When Angie was young, her Aunt Dibbie would throw massive holiday parties for all of the kids in her family. She said that as a child of a single mother who didn’t want to make the holidays a big deal, she cherished those parties. “She would get dressed up, go all out decorating and making up games, and really make a big deal of it,” she said. “I think she liked the idea of giving us kids a sense of community.”

When Angie was 10 years old, her Aunt Dibbie passed away of diabetes complications. Angie’s passion for decorating is, in part, in honor of her. 

Angie’s neighbors always enjoyed the decorations, but in 2020 the festivities garnered even more appreciation. People knocked on the door to tell them it had been the highlight of their day; one person left a sticky note of thanks.

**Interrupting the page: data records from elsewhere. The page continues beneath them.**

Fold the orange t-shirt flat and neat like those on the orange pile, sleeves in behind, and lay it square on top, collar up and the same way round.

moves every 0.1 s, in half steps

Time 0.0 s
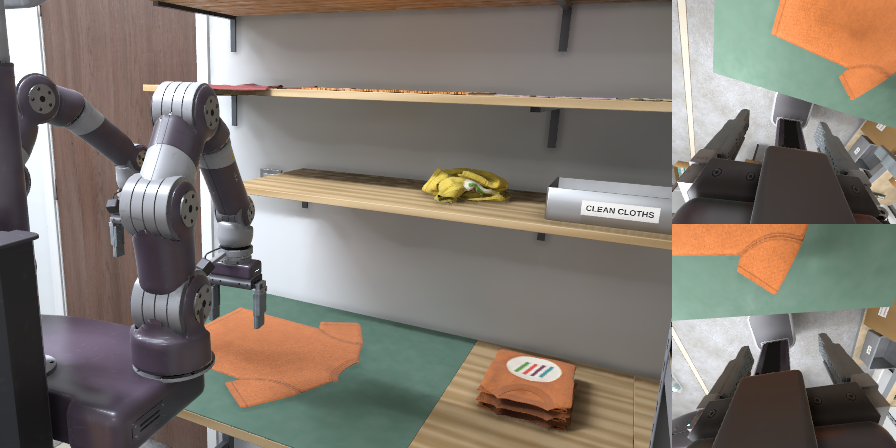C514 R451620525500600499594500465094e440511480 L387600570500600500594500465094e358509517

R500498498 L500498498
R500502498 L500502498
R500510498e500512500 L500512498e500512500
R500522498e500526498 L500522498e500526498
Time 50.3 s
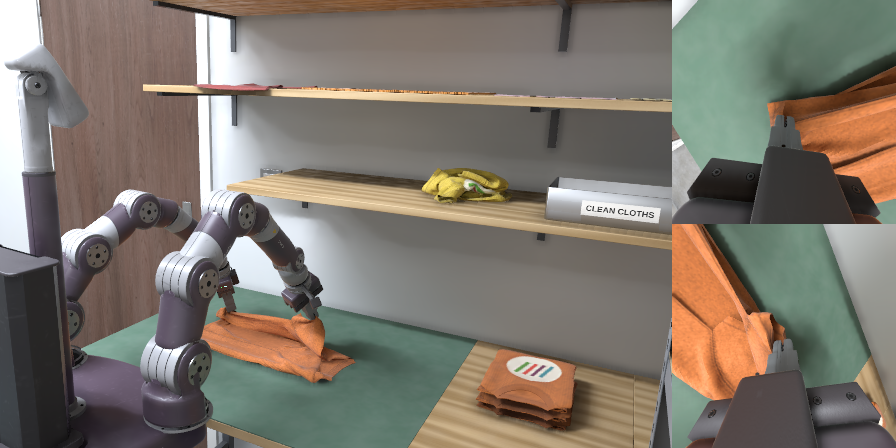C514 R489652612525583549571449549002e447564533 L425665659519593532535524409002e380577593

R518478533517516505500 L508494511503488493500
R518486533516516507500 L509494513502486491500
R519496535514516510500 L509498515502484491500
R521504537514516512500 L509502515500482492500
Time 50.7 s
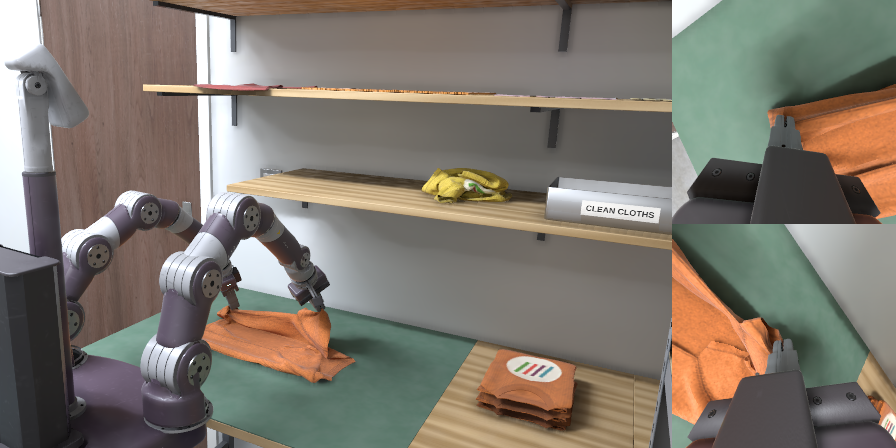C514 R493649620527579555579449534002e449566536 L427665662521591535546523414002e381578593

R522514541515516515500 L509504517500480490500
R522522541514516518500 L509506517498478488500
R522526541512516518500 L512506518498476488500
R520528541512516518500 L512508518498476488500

“The outpouring of love and the happiness it causes others was just overwhelming,” she said. “That was when I knew I had to keep it going all year long. If this one small thing of decorating our home can bring joy to people year-round, especially during the pandemic, then we are all about it. I hope in some small way, we are creating a little bit of that sense of community my Aunt Dibbie instilled in us as kids.”

Last year, they faced the reality of a pandemic Halloween, they came up with a plan: She and her husband bought a “TON” of candy, and when October rolled around they set up a trick-or-treat drive-through and advertised it all month with a sign. Her kids put on masks and gloves and filled 200 bags with candy. They picked an Old West theme so that bandanas and gloves could be integrated into their costumes.

“People were so kind and thankful, and it made us happy to know that we could create a safe, Happy Halloween for neighborhood kids, the way my Aunt did when I was little.”